Now, what are the results so far? As luck would have it, during the middle of this campaign, Focus on Family-do you know about what Focus on Family is? Was holding a conference in South Houston to bring a message of the causes and prevention of homosexuality, and the UU quickly responded with new print ads about it, and then members of the congregation showed up at the protest with the protestors, with our UU banner about including everyone. And so it goes.

My friends, things are hopping in Texas. I don't know what your image of Texas is up to this point, but please include your brothers and sisters in the faith. First Church had more than fifty visitors come on the weekend following that eight page Sunday supplement. Emerson is averaging now thirteen visitors a Sunday, whereas it had been just four.

They're doing the same thing in San Diego with their own program right now. And the real question facing our movement is shall we sit back and let the religious right be the only faith community voice making a loud noise? Or shall we dare to use marketing media and proclaim there is another way? Their headline theme is "Imagine a Religion," and they have what you might imagine a religion like ours might be to someone who didn't know about it. Imagine a religion that sets the mind free, is not at war with science that proclaims justice as the most powerful force for peace. Well, you get the idea. I don't need to say much more.

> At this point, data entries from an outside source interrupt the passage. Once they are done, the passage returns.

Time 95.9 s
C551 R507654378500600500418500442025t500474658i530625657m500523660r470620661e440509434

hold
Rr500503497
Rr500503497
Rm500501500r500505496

I have to-you see, I still believe that our churches have a mission to free human spirits. I can't get it out of my system. That's the way my brother and I were brought up. Back in the late '20s my dad had a job working for an organization now defunct called the Unitarian Layman's League, and after the First World War, they set up a program using the media available then to send first a Catholic Priest, who became a Unitarian, Father Sullivan, and then dad inherited his job when Mr. Sullivan's health wore out. And dad would travel by train because airplane traffic wasn't there, and cover the length and breadth of this land and Canada, speaking in Unitarian and Universalist Churches. He would go for a week at a time, Monday through Friday and then on Sunday he would speak and then go onto the next time, and there was an advance man who went ahead and arranged other speaking engagements for Rotaries and Kiwannis Clubs and the like.

And he was at it until the Depression came and wiped out the funding. Some day I'll tell you that story. I'm not going to-I'm ending now. But the old man set a pace for his sons to follow, and I'll tell you parenthetically, I'm in counseling right now dealing with issues with my father. I don't know if you've seen the book, fellows, called I Don't Want to Talk About It, but it's a gem, and if you have any feelings towards your father, get hold of a copy of it. I'm in a men's group in the Hills reading this book and sharing the trip laid on us. And I don't know what would have happened if I had read the book before I entered the ministry. It was only published two years ago.

So just let me remind you again that this church was here for you when you first walked in the door. The chances are you didn't know what to expect. Indeed you may have had some fear. Were you wondering just how strange these UU people might be? Well, now you know what we're like. Now you know what you're like. Now you know you're part of the family and I'm glad you're going to help bring what happened for you, may happen for others.

What you do here together is really very much needed. Actually, it is very much needed for our whole planet, and I trust also that you know, as well as I, that in doing it, in being entrepreneurs together, it can be a lot of fun.